Some years ago I commuted regularly on a dual-purpose bike, it was an ideal city bike. Bad pavement, no problem. Parking, no problem. Drop it, so what? And unlike a super-chromulated piece of garage jewelry, nobody steals a Honda XT; they don't even see it. If I were doing that today, I'd look for a Kawasaki KLR 650; that's about the toughest thing around, looks like a motorcycle (mostly), can be had cheap, and is relatively serviceable. Give it a flat-black paint job, and instant Mad Max attitude!

Another great all-'rounder is the previous generation Kawasaki Concours.
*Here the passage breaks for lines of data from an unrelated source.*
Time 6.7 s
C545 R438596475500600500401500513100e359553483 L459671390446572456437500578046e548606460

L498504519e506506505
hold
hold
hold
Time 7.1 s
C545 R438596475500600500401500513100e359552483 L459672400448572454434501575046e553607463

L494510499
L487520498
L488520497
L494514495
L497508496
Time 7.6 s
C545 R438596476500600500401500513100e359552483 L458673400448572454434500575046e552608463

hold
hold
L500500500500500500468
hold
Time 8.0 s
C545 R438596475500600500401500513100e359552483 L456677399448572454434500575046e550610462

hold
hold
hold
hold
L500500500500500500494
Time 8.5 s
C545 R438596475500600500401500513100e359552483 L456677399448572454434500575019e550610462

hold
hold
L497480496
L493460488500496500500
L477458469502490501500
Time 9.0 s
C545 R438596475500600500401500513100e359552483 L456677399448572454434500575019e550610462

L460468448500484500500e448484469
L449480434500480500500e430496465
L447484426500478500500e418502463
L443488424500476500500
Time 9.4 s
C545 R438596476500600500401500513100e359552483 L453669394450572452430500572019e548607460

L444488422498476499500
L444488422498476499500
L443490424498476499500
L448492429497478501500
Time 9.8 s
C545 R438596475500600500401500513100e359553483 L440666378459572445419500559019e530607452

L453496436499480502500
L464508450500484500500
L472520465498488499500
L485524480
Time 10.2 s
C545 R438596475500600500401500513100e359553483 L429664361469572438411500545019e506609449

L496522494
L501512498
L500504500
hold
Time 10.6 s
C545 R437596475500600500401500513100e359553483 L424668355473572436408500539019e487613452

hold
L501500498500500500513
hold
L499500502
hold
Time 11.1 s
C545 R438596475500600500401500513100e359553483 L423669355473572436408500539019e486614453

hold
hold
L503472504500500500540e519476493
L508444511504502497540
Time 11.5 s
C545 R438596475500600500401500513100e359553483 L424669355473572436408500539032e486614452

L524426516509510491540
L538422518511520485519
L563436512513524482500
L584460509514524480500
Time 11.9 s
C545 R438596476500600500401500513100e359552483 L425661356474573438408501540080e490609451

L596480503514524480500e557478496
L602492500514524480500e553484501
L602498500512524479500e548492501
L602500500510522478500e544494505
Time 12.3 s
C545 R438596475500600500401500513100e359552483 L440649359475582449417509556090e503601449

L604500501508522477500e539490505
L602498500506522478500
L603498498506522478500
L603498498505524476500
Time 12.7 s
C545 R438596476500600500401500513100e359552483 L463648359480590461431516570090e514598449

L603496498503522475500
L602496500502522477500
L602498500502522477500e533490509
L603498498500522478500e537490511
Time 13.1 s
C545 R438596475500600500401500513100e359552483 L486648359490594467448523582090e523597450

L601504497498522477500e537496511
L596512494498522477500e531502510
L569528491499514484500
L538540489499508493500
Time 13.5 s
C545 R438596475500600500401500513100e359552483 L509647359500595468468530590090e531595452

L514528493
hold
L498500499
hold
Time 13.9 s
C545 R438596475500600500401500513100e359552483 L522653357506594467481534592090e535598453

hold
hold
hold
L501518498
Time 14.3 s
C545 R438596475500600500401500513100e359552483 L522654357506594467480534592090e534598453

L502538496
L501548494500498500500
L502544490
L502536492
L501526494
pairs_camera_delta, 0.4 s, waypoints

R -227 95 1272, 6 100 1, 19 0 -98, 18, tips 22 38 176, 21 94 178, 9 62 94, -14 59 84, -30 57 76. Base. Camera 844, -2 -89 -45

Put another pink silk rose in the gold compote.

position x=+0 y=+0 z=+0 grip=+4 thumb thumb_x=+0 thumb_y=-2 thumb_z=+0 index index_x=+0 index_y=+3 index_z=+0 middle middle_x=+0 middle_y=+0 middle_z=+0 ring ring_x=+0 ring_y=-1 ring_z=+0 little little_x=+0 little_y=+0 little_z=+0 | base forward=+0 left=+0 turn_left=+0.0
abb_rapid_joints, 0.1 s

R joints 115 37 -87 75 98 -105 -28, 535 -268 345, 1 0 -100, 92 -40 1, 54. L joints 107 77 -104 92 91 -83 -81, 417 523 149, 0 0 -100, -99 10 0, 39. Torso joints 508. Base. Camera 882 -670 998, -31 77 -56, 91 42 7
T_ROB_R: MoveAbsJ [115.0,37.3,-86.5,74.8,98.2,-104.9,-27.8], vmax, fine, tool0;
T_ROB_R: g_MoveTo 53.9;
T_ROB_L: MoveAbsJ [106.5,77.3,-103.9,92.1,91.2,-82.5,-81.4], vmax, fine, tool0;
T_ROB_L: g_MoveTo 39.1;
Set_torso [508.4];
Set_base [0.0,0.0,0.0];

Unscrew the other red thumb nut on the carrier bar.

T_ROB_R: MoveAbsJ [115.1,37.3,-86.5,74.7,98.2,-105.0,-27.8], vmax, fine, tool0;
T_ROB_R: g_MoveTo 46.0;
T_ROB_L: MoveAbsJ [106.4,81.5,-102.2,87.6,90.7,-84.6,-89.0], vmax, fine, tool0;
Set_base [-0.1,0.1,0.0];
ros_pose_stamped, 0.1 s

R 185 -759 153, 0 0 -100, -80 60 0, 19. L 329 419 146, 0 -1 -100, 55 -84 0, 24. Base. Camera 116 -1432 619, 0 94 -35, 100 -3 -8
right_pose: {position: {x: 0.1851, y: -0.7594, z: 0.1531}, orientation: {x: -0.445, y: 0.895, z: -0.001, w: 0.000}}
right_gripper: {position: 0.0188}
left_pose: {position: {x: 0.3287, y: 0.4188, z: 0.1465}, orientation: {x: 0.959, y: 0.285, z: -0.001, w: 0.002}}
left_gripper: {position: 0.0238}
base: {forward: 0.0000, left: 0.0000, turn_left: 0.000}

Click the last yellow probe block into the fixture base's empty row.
Based on the Ninja 900 with an overbore and some plastic, they're dirt cheap to buy (you can get a really good one for less than $4000; probably much less), really tough, have the luggage capacity of a pack mule, are a relative snap to service, parts readily available, great user's group at Concours.org (Concours riders are cheapskates and know all the tricks), fast as hell and decent handling, good weather protection, and did I say cheap? Mine had 72,000 miles on it when I sold it. A great bike.

For the vintage look and sort-of experience without the pain, a Kawasaki (why so many from the big K?) W650, if you could find one, would be a stone gas. They feel more like a 60's Triumph than a 60's Triumph. They were extremely unpopular, so when they do surface, they seem to sell for sofa cushion change. Strip off the "Kawasaki" badges and tell everyone it's a restored factory special, with experimental bevel-drive overhead cams.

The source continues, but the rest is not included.